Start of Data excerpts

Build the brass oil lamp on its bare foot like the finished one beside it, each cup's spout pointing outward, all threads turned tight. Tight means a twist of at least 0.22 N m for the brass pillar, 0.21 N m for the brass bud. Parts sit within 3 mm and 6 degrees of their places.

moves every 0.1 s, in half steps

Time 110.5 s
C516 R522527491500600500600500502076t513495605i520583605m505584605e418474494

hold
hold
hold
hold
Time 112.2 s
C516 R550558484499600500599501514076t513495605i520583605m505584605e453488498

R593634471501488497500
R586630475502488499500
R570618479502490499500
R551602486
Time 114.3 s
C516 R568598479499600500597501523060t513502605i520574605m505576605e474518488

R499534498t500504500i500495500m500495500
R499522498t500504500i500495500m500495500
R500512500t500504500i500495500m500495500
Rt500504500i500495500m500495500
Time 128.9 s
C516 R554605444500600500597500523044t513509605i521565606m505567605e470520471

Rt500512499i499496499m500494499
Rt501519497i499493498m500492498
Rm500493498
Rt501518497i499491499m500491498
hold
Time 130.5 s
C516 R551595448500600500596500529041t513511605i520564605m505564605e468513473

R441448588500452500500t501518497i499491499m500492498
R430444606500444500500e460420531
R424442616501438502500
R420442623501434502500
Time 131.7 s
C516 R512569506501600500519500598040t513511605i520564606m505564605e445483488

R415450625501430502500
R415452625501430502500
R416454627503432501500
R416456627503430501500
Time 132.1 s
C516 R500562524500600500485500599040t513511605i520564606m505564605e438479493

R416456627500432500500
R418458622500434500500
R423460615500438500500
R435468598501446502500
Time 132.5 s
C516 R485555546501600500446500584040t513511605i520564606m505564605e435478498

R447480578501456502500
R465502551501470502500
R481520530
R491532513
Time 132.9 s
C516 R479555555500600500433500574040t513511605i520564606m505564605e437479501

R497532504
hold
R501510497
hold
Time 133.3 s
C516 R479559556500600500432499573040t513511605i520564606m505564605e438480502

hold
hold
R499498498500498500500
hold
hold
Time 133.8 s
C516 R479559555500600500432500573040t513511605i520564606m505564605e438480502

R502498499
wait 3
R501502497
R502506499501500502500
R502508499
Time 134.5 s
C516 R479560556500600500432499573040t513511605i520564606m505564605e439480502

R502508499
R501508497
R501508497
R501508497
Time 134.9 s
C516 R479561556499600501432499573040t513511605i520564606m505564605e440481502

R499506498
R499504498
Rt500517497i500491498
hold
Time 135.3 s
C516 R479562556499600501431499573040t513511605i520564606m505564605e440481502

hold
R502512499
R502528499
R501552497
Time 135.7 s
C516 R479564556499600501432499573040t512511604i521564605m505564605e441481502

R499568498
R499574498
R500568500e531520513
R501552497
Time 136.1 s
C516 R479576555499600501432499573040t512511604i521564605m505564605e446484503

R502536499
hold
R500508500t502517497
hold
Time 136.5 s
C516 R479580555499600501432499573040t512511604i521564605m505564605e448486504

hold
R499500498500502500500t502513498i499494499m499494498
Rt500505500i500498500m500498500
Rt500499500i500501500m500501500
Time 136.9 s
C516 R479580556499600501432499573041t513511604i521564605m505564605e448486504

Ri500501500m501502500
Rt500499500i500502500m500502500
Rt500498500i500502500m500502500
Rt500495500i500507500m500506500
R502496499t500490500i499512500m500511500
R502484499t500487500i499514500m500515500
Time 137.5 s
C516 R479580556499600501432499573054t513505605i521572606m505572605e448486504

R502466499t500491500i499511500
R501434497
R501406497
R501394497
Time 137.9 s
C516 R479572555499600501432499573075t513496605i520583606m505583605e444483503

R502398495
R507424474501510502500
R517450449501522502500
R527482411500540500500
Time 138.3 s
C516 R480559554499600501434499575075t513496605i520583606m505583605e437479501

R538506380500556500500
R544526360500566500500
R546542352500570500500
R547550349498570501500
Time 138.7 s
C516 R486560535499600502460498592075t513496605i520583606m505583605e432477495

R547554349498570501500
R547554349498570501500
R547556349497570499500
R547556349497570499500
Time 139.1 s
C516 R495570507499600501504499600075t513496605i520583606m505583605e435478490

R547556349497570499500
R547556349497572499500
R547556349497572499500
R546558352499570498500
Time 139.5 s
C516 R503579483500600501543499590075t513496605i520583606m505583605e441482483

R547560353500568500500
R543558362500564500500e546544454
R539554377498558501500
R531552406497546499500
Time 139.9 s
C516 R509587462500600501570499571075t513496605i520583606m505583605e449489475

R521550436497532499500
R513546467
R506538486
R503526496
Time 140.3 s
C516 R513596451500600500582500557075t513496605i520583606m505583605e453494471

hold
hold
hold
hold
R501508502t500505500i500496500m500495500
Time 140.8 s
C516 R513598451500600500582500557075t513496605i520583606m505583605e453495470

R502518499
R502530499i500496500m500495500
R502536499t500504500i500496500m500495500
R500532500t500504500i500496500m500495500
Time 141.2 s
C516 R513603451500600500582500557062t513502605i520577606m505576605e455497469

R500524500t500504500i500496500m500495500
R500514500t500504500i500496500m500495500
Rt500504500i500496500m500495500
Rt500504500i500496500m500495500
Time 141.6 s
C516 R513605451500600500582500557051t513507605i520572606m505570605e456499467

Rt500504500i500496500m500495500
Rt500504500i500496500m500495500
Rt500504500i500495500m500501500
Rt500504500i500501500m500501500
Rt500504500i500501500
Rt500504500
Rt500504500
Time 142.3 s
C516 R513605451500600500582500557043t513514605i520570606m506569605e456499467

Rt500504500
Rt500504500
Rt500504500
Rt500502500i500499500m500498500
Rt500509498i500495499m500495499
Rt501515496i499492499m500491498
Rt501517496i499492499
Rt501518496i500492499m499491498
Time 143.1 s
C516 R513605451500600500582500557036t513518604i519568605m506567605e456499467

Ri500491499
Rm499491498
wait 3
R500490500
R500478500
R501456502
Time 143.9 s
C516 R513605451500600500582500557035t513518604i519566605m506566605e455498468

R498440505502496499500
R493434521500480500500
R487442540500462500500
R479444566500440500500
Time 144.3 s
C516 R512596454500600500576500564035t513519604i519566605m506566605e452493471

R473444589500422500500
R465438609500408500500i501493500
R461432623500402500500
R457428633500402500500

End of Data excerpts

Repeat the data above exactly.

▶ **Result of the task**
Build the brass oil lamp on its bare foot like the finished one beside it, each cup's spout pointing outward, all threads turned tight. Tight means a twist of at least 0.22 N m for the brass pillar, 0.21 N m for the brass bud. Parts sit within 3 mm and 6 degrees of their places.

moves every 0.1 s, in half steps

Time 110.5 s
C516 R522527491500600500600500502076t513495605i520583605m505584605e418474494

hold
hold
hold
hold
Time 112.2 s
C516 R550558484499600500599501514076t513495605i520583605m505584605e453488498

R593634471501488497500
R586630475502488499500
R570618479502490499500
R551602486
Time 114.3 s
C516 R568598479499600500597501523060t513502605i520574605m505576605e474518488

R499534498t500504500i500495500m500495500
R499522498t500504500i500495500m500495500
R500512500t500504500i500495500m500495500
Rt500504500i500495500m500495500
Time 128.9 s
C516 R554605444500600500597500523044t513509605i521565606m505567605e470520471

Rt500512499i499496499m500494499
Rt501519497i499493498m500492498
Rm500493498
Rt501518497i499491499m500491498
hold
Time 130.5 s
C516 R551595448500600500596500529041t513511605i520564605m505564605e468513473

R441448588500452500500t501518497i499491499m500492498
R430444606500444500500e460420531
R424442616501438502500
R420442623501434502500
Time 131.7 s
C516 R512569506501600500519500598040t513511605i520564606m505564605e445483488

R415450625501430502500
R415452625501430502500
R416454627503432501500
R416456627503430501500
Time 132.1 s
C516 R500562524500600500485500599040t513511605i520564606m505564605e438479493

R416456627500432500500
R418458622500434500500
R423460615500438500500
R435468598501446502500
Time 132.5 s
C516 R485555546501600500446500584040t513511605i520564606m505564605e435478498

R447480578501456502500
R465502551501470502500
R481520530
R491532513
Time 132.9 s
C516 R479555555500600500433500574040t513511605i520564606m505564605e437479501

R497532504
hold
R501510497
hold
Time 133.3 s
C516 R479559556500600500432499573040t513511605i520564606m505564605e438480502

hold
hold
R499498498500498500500
hold
hold
Time 133.8 s
C516 R479559555500600500432500573040t513511605i520564606m505564605e438480502

R502498499
wait 3
R501502497
R502506499501500502500
R502508499
Time 134.5 s
C516 R479560556500600500432499573040t513511605i520564606m505564605e439480502

R502508499
R501508497
R501508497
R501508497
Time 134.9 s
C516 R479561556499600501432499573040t513511605i520564606m505564605e440481502

R499506498
R499504498
Rt500517497i500491498
hold
Time 135.3 s
C516 R479562556499600501431499573040t513511605i520564606m505564605e440481502

hold
R502512499
R502528499
R501552497
Time 135.7 s
C516 R479564556499600501432499573040t512511604i521564605m505564605e441481502

R499568498
R499574498
R500568500e531520513
R501552497
Time 136.1 s
C516 R479576555499600501432499573040t512511604i521564605m505564605e446484503

R502536499
hold
R500508500t502517497
hold
Time 136.5 s
C516 R479580555499600501432499573040t512511604i521564605m505564605e448486504

hold
R499500498500502500500t502513498i499494499m499494498
Rt500505500i500498500m500498500
Rt500499500i500501500m500501500
Time 136.9 s
C516 R479580556499600501432499573041t513511604i521564605m505564605e448486504

Ri500501500m501502500
Rt500499500i500502500m500502500
Rt500498500i500502500m500502500
Rt500495500i500507500m500506500
R502496499t500490500i499512500m500511500
R502484499t500487500i499514500m500515500
Time 137.5 s
C516 R479580556499600501432499573054t513505605i521572606m505572605e448486504

R502466499t500491500i499511500
R501434497
R501406497
R501394497
Time 137.9 s
C516 R479572555499600501432499573075t513496605i520583606m505583605e444483503

R502398495
R507424474501510502500
R517450449501522502500
R527482411500540500500
Time 138.3 s
C516 R480559554499600501434499575075t513496605i520583606m505583605e437479501

R538506380500556500500
R544526360500566500500
R546542352500570500500
R547550349498570501500
Time 138.7 s
C516 R486560535499600502460498592075t513496605i520583606m505583605e432477495

R547554349498570501500
R547554349498570501500
R547556349497570499500
R547556349497570499500
Time 139.1 s
C516 R495570507499600501504499600075t513496605i520583606m505583605e435478490

R547556349497570499500
R547556349497572499500
R547556349497572499500
R546558352499570498500
Time 139.5 s
C516 R503579483500600501543499590075t513496605i520583606m505583605e441482483

R547560353500568500500
R543558362500564500500e546544454
R539554377498558501500
R531552406497546499500
Time 139.9 s
C516 R509587462500600501570499571075t513496605i520583606m505583605e449489475

R521550436497532499500
R513546467
R506538486
R503526496
Time 140.3 s
C516 R513596451500600500582500557075t513496605i520583606m505583605e453494471

hold
hold
hold
hold
R501508502t500505500i500496500m500495500
Time 140.8 s
C516 R513598451500600500582500557075t513496605i520583606m505583605e453495470

R502518499
R502530499i500496500m500495500
R502536499t500504500i500496500m500495500
R500532500t500504500i500496500m500495500
Time 141.2 s
C516 R513603451500600500582500557062t513502605i520577606m505576605e455497469

R500524500t500504500i500496500m500495500
R500514500t500504500i500496500m500495500
Rt500504500i500496500m500495500
Rt500504500i500496500m500495500
Time 141.6 s
C516 R513605451500600500582500557051t513507605i520572606m505570605e456499467

Rt500504500i500496500m500495500
Rt500504500i500496500m500495500
Rt500504500i500495500m500501500
Rt500504500i500501500m500501500
Rt500504500i500501500
Rt500504500
Rt500504500
Time 142.3 s
C516 R513605451500600500582500557043t513514605i520570606m506569605e456499467

Rt500504500
Rt500504500
Rt500504500
Rt500502500i500499500m500498500
Rt500509498i500495499m500495499
Rt501515496i499492499m500491498
Rt501517496i499492499
Rt501518496i500492499m499491498
Time 143.1 s
C516 R513605451500600500582500557036t513518604i519568605m506567605e456499467

Ri500491499
Rm499491498
wait 3
R500490500
R500478500
R501456502
Time 143.9 s
C516 R513605451500600500582500557035t513518604i519566605m506566605e455498468

R498440505502496499500
R493434521500480500500
R487442540500462500500
R479444566500440500500
Time 144.3 s
C516 R512596454500600500576500564035t513519604i519566605m506566605e452493471

R473444589500422500500
R465438609500408500500i501493500
R461432623500402500500
R457428633500402500500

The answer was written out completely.